経済のグローバル化は地域の多様性・自然環境・コミュニティ・暮らしを脅かし、気候変動により自然災害は多発し、農作物に影響を与え、日本は6人に1人は貧困の格差社会となり、4人に1人が本気で自殺したいと考えたことがあり(日本財団による2016年9月の調査)、GDP世界3位ですが国民の幸福度は世界53位なのです。
映画のラストシーンのように
だからこそローカルで、小さな農を営み、小さな通貨を持ち、コミュニティで助けあって暮らしていれば、文明社会の闇に飲み込まれることなく、人間らしく豊かで幸せに生きることができると思うのです。
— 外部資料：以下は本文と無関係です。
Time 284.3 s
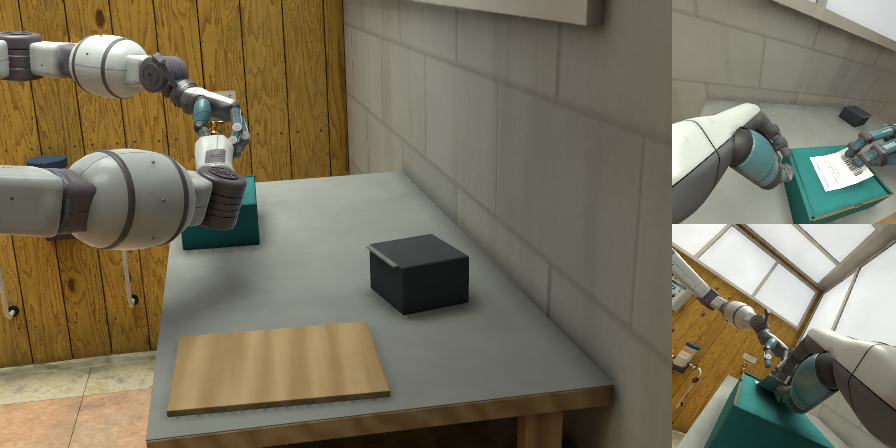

ハーバード大学の研究者が1938年から75年間、政治家、事業家、学生、労働者、スラムの住人からアル中まで、724人の様々な男性を追跡し、健康などを記録し、休むことなく、仕事や家庭生活、ありとあらゆる手法を使って、いろんな側面から研究を続けてきた何万ページにも及ぶ情報から気づいたことは、人を健康で幸せにすることは富と名声ではなく、「良い人間関係」を持つことに尽きるそうです。
時代は、「成長から成熟へ」と向かっています。
房総半島の末端の小さな地域での、小さな取り組みが、日本の幸福度を大きく高めていくのだと、里山に暮らしていると実感しています。
それは、たけちゃんの稲刈りで見た「光景」が証明しています。
たけちゃんの稲刈りは、まるで映画のラストシーンように、僕の脳裏に焼き付いています。
その空想上の映画のタイトルは、「古い世界が終わり、新しい世界の始まり」と希望を込めて題したいと思います。